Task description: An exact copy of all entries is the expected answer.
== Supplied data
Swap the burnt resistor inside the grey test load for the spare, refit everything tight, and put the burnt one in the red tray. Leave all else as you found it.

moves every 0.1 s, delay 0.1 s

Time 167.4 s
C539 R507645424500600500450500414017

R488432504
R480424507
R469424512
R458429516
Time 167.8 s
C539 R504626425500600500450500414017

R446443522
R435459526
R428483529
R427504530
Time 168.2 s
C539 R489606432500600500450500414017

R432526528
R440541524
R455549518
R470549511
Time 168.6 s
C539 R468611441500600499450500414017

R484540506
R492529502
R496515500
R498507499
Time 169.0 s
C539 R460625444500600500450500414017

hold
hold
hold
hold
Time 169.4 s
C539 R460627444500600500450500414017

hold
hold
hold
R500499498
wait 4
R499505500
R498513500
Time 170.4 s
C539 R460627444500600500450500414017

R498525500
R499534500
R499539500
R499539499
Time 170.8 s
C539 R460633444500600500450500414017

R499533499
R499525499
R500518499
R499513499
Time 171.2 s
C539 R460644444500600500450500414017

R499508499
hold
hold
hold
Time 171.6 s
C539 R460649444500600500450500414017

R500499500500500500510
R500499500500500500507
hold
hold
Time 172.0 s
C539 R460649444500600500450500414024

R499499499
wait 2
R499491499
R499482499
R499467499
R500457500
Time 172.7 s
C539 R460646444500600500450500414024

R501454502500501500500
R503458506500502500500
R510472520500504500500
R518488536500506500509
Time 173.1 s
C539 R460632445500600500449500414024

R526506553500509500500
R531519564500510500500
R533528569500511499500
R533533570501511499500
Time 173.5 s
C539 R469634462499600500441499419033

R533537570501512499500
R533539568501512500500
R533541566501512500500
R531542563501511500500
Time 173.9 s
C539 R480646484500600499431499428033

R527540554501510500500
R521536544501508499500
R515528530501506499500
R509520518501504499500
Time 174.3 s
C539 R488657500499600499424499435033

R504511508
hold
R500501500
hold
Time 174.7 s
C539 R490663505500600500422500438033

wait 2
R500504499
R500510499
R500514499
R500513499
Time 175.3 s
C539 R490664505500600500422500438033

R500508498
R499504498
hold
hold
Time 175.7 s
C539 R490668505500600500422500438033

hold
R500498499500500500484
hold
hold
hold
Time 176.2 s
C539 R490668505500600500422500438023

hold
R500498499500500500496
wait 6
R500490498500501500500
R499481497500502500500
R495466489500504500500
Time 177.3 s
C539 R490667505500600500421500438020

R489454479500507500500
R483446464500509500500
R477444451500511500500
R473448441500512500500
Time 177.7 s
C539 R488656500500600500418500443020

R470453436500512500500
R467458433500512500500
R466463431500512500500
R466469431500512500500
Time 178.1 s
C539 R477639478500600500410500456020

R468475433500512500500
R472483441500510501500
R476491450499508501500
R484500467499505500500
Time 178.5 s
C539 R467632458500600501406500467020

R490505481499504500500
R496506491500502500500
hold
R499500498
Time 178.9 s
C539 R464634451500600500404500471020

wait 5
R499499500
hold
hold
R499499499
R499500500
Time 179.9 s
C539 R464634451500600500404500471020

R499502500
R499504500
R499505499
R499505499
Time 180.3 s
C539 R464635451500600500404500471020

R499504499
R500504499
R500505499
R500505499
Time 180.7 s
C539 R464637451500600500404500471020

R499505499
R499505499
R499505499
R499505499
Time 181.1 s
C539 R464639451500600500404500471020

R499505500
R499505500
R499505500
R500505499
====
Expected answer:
Swap the burnt resistor inside the grey test load for the spare, refit everything tight, and put the burnt one in the red tray. Leave all else as you found it.

moves every 0.1 s, delay 0.1 s

Time 167.4 s
C539 R507645424500600500450500414017

R488432504
R480424507
R469424512
R458429516
Time 167.8 s
C539 R504626425500600500450500414017

R446443522
R435459526
R428483529
R427504530
Time 168.2 s
C539 R489606432500600500450500414017

R432526528
R440541524
R455549518
R470549511
Time 168.6 s
C539 R468611441500600499450500414017

R484540506
R492529502
R496515500
R498507499
Time 169.0 s
C539 R460625444500600500450500414017

hold
hold
hold
hold
Time 169.4 s
C539 R460627444500600500450500414017

hold
hold
hold
R500499498
wait 4
R499505500
R498513500
Time 170.4 s
C539 R460627444500600500450500414017

R498525500
R499534500
R499539500
R499539499
Time 170.8 s
C539 R460633444500600500450500414017

R499533499
R499525499
R500518499
R499513499
Time 171.2 s
C539 R460644444500600500450500414017

R499508499
hold
hold
hold
Time 171.6 s
C539 R460649444500600500450500414017

R500499500500500500510
R500499500500500500507
hold
hold
Time 172.0 s
C539 R460649444500600500450500414024

R499499499
wait 2
R499491499
R499482499
R499467499
R500457500
Time 172.7 s
C539 R460646444500600500450500414024

R501454502500501500500
R503458506500502500500
R510472520500504500500
R518488536500506500509
Time 173.1 s
C539 R460632445500600500449500414024

R526506553500509500500
R531519564500510500500
R533528569500511499500
R533533570501511499500
Time 173.5 s
C539 R469634462499600500441499419033

R533537570501512499500
R533539568501512500500
R533541566501512500500
R531542563501511500500
Time 173.9 s
C539 R480646484500600499431499428033

R527540554501510500500
R521536544501508499500
R515528530501506499500
R509520518501504499500
Time 174.3 s
C539 R488657500499600499424499435033

R504511508
hold
R500501500
hold
Time 174.7 s
C539 R490663505500600500422500438033

wait 2
R500504499
R500510499
R500514499
R500513499
Time 175.3 s
C539 R490664505500600500422500438033

R500508498
R499504498
hold
hold
Time 175.7 s
C539 R490668505500600500422500438033

hold
R500498499500500500484
hold
hold
hold
Time 176.2 s
C539 R490668505500600500422500438023

hold
R500498499500500500496
wait 6
R500490498500501500500
R499481497500502500500
R495466489500504500500
Time 177.3 s
C539 R490667505500600500421500438020

R489454479500507500500
R483446464500509500500
R477444451500511500500
R473448441500512500500
Time 177.7 s
C539 R488656500500600500418500443020

R470453436500512500500
R467458433500512500500
R466463431500512500500
R466469431500512500500
Time 178.1 s
C539 R477639478500600500410500456020

R468475433500512500500
R472483441500510501500
R476491450499508501500
R484500467499505500500
Time 178.5 s
C539 R467632458500600501406500467020

R490505481499504500500
R496506491500502500500
hold
R499500498
Time 178.9 s
C539 R464634451500600500404500471020

wait 5
R499499500
hold
hold
R499499499
R499500500
Time 179.9 s
C539 R464634451500600500404500471020

R499502500
R499504500
R499505499
R499505499
Time 180.3 s
C539 R464635451500600500404500471020

R499504499
R500504499
R500505499
R500505499
Time 180.7 s
C539 R464637451500600500404500471020

R499505499
R499505499
R499505499
R499505499
Time 181.1 s
C539 R464639451500600500404500471020

R499505500
R499505500
R499505500
R500505499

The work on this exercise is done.